Chen was thinking of the report he had to turn in to Comrade Secretary Zhao. At the moment, the chief inspector didn’t have any solid evidence to support his argument. However, he wasn’t going to tell her the real reason, even though he would never do anything to get her into trouble.
“I’ve been trying to write a poem about the pollution in China, but I’m not an expert like you. Still, I don’t want to publish something unsupported by facts.”
“Are you serious?” she said. “That might get you into trouble. Besides, I doubt if such a poem would be publishable.”
He was serious and had, in fact, already written several stanzas.
“I have the connections to get it published, I think. Connections aren’t something to be proud of, but they do help get things done.” After a short pause, he went on. “After our conversation in the sampan, I did some serious thinking about the issue. Environmental protection must be an uphill battle. It is as difficult as it is complicated. But what is at the root of the ever-worsening pollution problem? Human greed. Pollution isn’t a problem that pertains to our country alone—as the proverb says, crows are black all over the world—but the shape the problem takes here is certainly characteristic of China.”
“Characteristic of China,” she said, looking him in the eye, “as the newspapers say about China’s socialism.”

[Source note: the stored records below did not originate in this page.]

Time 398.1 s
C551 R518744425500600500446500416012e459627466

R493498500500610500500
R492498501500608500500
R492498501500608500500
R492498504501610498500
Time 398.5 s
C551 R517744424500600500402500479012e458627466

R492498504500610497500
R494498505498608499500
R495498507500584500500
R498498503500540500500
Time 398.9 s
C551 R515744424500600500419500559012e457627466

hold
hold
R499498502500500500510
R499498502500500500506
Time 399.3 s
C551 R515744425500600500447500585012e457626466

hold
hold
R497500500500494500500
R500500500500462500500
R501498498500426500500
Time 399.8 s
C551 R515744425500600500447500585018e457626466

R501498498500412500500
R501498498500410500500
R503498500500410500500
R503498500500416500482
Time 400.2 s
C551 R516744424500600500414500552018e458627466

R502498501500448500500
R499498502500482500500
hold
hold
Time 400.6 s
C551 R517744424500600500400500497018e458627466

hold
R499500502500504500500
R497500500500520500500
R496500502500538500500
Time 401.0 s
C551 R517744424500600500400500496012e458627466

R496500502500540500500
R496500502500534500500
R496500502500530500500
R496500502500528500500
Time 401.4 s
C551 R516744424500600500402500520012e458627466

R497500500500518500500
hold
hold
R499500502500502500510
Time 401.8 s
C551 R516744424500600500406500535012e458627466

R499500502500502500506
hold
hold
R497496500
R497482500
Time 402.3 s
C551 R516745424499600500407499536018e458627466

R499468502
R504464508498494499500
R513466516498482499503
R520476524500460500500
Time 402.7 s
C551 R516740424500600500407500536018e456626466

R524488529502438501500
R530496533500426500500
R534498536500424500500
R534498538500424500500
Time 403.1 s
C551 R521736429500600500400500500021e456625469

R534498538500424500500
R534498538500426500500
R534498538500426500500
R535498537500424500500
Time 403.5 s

“Because China lacks any history of a sound legal system and because of the general ideological disillusionment, particularly resulting from the disastrous Cultural Revolution, people take whatever they can grasp in their hands, by hook or by crook, in this brazen ultra-acquisitive age. Some economists even declare greed a necessary evil for our economic development. Marx himself said something to that effect too, though he was very critical about it.”
“Wow, you even dragged Marx into it, Chen. But I know the passage you mean. According to Marx, for a three hundred percent profit, a capitalist would do anything, commit any crime, even at risk of being hanged.”
“Exactly. I don’t think doing everything possible for profit will lead to anything good—not for the environment or anything else. But the issue is complicated. The Party authorities must be aware of the environmental problem, but, to some extent, the legitimacy of the Party’s regime depends on maintaining economic growth, so any regulatory effort that gets in the way of growth will be suppressed.”
“You’ve hit the nail on the head, Chen!” she said, her eyes bright.
“I’ve been thinking a lot about all this, Shanshan,” he said earnestly, “because of your company, and because of the poem I’m working on. I’ve just started, but it could be a longer, more ambitious poem than any I’ve ever done before.”
“Let me get my folder for you.”
She got down on all fours, reached under the bed, and pulled out a cardboard box, her bare legs sticking out and her elegantly arched soles faintly dabbed with dust. She emerged out from under the bed with a blue folder in her hand and a smudge on her face.
“Anything you might want to know,” she said. She seated herself at the table and opened the folder.
Chen moved his chair nearer to the table so he could read the small print on the pages in the folder.
He was reminded again of his college years, when he spent hours bent over a similar table in a similar small dorm room: idealistic, passionate, and doing what he believed to be the right thing.
Outside the room’s small window, the color of the sky was changing, dimming into a deep blue with sparse glittering stars starting to show.
He didn’t know how long they had talked. He was only aware of her hair touching his cheek, once or twice, like a refrain in a half-forgotten poem, and of her slender finger pointing at the material, as she explained it all in detail.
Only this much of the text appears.